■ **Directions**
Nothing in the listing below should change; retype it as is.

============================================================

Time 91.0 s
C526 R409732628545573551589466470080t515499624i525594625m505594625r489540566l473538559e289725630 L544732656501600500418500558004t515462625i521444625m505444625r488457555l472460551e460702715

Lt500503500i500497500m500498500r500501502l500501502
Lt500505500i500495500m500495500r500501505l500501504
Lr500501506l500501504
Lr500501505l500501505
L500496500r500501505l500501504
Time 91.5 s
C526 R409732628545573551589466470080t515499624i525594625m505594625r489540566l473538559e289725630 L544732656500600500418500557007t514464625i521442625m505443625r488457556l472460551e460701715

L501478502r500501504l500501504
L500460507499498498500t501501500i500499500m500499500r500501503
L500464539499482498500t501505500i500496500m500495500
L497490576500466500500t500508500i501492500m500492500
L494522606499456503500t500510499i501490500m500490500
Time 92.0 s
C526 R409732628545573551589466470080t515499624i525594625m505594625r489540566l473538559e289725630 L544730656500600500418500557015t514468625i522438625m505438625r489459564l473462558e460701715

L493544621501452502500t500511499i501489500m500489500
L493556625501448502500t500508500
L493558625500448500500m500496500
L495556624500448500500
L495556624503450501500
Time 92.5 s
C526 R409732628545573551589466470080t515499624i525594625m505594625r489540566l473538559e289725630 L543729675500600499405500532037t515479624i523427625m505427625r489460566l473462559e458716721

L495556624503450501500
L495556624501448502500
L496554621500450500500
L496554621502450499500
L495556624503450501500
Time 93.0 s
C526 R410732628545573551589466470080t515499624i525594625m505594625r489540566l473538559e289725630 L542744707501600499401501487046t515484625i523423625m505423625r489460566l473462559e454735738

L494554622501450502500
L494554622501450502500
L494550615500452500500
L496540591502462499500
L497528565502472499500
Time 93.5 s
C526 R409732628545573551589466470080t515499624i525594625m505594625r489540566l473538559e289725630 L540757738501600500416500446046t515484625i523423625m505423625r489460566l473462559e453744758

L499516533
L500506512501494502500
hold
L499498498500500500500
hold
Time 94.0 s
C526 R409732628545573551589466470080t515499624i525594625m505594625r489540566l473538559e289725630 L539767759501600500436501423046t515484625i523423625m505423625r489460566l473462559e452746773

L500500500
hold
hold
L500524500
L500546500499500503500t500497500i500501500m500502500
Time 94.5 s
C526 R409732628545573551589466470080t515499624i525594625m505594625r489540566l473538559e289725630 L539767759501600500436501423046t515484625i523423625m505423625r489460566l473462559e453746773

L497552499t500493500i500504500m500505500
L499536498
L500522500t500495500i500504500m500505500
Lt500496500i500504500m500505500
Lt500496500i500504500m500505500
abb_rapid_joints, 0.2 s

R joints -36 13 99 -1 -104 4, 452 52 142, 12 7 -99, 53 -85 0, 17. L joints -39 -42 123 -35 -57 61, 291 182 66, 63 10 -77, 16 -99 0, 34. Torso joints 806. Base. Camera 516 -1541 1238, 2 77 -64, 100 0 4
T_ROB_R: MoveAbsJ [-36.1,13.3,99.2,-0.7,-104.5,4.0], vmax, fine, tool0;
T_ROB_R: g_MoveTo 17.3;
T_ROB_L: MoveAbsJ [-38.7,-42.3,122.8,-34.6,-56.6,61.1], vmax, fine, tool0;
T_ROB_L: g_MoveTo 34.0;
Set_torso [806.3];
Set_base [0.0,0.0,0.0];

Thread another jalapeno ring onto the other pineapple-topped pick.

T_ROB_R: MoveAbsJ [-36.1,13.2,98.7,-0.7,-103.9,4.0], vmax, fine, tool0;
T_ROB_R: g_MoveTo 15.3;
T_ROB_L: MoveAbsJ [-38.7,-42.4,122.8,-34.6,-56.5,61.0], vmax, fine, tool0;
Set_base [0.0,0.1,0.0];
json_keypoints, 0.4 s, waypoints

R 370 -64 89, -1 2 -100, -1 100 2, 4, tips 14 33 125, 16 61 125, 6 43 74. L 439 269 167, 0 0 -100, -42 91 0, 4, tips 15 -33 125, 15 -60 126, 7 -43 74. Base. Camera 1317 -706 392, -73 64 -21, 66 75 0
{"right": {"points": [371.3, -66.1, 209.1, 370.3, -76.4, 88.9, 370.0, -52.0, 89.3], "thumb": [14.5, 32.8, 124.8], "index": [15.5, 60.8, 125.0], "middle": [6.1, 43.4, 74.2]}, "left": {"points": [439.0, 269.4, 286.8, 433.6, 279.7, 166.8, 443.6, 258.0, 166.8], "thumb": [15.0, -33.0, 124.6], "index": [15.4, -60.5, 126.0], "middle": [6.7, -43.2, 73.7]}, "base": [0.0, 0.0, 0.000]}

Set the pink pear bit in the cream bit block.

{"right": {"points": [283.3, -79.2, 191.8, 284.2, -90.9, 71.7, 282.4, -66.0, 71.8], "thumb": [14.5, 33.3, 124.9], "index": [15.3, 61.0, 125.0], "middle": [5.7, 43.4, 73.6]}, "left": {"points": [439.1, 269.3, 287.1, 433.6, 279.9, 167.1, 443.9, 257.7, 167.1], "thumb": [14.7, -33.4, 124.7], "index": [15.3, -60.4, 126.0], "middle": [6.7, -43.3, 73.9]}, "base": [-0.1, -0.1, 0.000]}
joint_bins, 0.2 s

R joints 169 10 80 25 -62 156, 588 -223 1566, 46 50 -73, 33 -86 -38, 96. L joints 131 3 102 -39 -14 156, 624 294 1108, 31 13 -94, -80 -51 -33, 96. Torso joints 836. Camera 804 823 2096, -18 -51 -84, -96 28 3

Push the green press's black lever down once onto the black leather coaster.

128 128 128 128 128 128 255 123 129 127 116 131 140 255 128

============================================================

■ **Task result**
Time 91.0 s
C526 R409732628545573551589466470080t515499624i525594625m505594625r489540566l473538559e289725630 L544732656501600500418500558004t515462625i521444625m505444625r488457555l472460551e460702715

Lt500503500i500497500m500498500r500501502l500501502
Lt500505500i500495500m500495500r500501505l500501504
Lr500501506l500501504
Lr500501505l500501505
L500496500r500501505l500501504
Time 91.5 s
C526 R409732628545573551589466470080t515499624i525594625m505594625r489540566l473538559e289725630 L544732656500600500418500557007t514464625i521442625m505443625r488457556l472460551e460701715

L501478502r500501504l500501504
L500460507499498498500t501501500i500499500m500499500r500501503
L500464539499482498500t501505500i500496500m500495500
L497490576500466500500t500508500i501492500m500492500
L494522606499456503500t500510499i501490500m500490500
Time 92.0 s
C526 R409732628545573551589466470080t515499624i525594625m505594625r489540566l473538559e289725630 L544730656500600500418500557015t514468625i522438625m505438625r489459564l473462558e460701715

L493544621501452502500t500511499i501489500m500489500
L493556625501448502500t500508500
L493558625500448500500m500496500
L495556624500448500500
L495556624503450501500
Time 92.5 s
C526 R409732628545573551589466470080t515499624i525594625m505594625r489540566l473538559e289725630 L543729675500600499405500532037t515479624i523427625m505427625r489460566l473462559e458716721

L495556624503450501500
L495556624501448502500
L496554621500450500500
L496554621502450499500
L495556624503450501500
Time 93.0 s
C526 R410732628545573551589466470080t515499624i525594625m505594625r489540566l473538559e289725630 L542744707501600499401501487046t515484625i523423625m505423625r489460566l473462559e454735738

L494554622501450502500
L494554622501450502500
L494550615500452500500
L496540591502462499500
L497528565502472499500
Time 93.5 s
C526 R409732628545573551589466470080t515499624i525594625m505594625r489540566l473538559e289725630 L540757738501600500416500446046t515484625i523423625m505423625r489460566l473462559e453744758

L499516533
L500506512501494502500
hold
L499498498500500500500
hold
Time 94.0 s
C526 R409732628545573551589466470080t515499624i525594625m505594625r489540566l473538559e289725630 L539767759501600500436501423046t515484625i523423625m505423625r489460566l473462559e452746773

L500500500
hold
hold
L500524500
L500546500499500503500t500497500i500501500m500502500
Time 94.5 s
C526 R409732628545573551589466470080t515499624i525594625m505594625r489540566l473538559e289725630 L539767759501600500436501423046t515484625i523423625m505423625r489460566l473462559e453746773

L497552499t500493500i500504500m500505500
L499536498
L500522500t500495500i500504500m500505500
Lt500496500i500504500m500505500
Lt500496500i500504500m500505500
abb_rapid_joints, 0.2 s

R joints -36 13 99 -1 -104 4, 452 52 142, 12 7 -99, 53 -85 0, 17. L joints -39 -42 123 -35 -57 61, 291 182 66, 63 10 -77, 16 -99 0, 34. Torso joints 806. Base. Camera 516 -1541 1238, 2 77 -64, 100 0 4
T_ROB_R: MoveAbsJ [-36.1,13.3,99.2,-0.7,-104.5,4.0], vmax, fine, tool0;
T_ROB_R: g_MoveTo 17.3;
T_ROB_L: MoveAbsJ [-38.7,-42.3,122.8,-34.6,-56.6,61.1], vmax, fine, tool0;
T_ROB_L: g_MoveTo 34.0;
Set_torso [806.3];
Set_base [0.0,0.0,0.0];

Thread another jalapeno ring onto the other pineapple-topped pick.

T_ROB_R: MoveAbsJ [-36.1,13.2,98.7,-0.7,-103.9,4.0], vmax, fine, tool0;
T_ROB_R: g_MoveTo 15.3;
T_ROB_L: MoveAbsJ [-38.7,-42.4,122.8,-34.6,-56.5,61.0], vmax, fine, tool0;
Set_base [0.0,0.1,0.0];
json_keypoints, 0.4 s, waypoints

R 370 -64 89, -1 2 -100, -1 100 2, 4, tips 14 33 125, 16 61 125, 6 43 74. L 439 269 167, 0 0 -100, -42 91 0, 4, tips 15 -33 125, 15 -60 126, 7 -43 74. Base. Camera 1317 -706 392, -73 64 -21, 66 75 0
{"right": {"points": [371.3, -66.1, 209.1, 370.3, -76.4, 88.9, 370.0, -52.0, 89.3], "thumb": [14.5, 32.8, 124.8], "index": [15.5, 60.8, 125.0], "middle": [6.1, 43.4, 74.2]}, "left": {"points": [439.0, 269.4, 286.8, 433.6, 279.7, 166.8, 443.6, 258.0, 166.8], "thumb": [15.0, -33.0, 124.6], "index": [15.4, -60.5, 126.0], "middle": [6.7, -43.2, 73.7]}, "base": [0.0, 0.0, 0.000]}

Set the pink pear bit in the cream bit block.

{"right": {"points": [283.3, -79.2, 191.8, 284.2, -90.9, 71.7, 282.4, -66.0, 71.8], "thumb": [14.5, 33.3, 124.9], "index": [15.3, 61.0, 125.0], "middle": [5.7, 43.4, 73.6]}, "left": {"points": [439.1, 269.3, 287.1, 433.6, 279.9, 167.1, 443.9, 257.7, 167.1], "thumb": [14.7, -33.4, 124.7], "index": [15.3, -60.4, 126.0], "middle": [6.7, -43.3, 73.9]}, "base": [-0.1, -0.1, 0.000]}
joint_bins, 0.2 s

R joints 169 10 80 25 -62 156, 588 -223 1566, 46 50 -73, 33 -86 -38, 96. L joints 131 3 102 -39 -14 156, 624 294 1108, 31 13 -94, -80 -51 -33, 96. Torso joints 836. Camera 804 823 2096, -18 -51 -84, -96 28 3

Push the green press's black lever down once onto the black leather coaster.

128 128 128 128 128 128 255 123 129 127 116 131 140 255 128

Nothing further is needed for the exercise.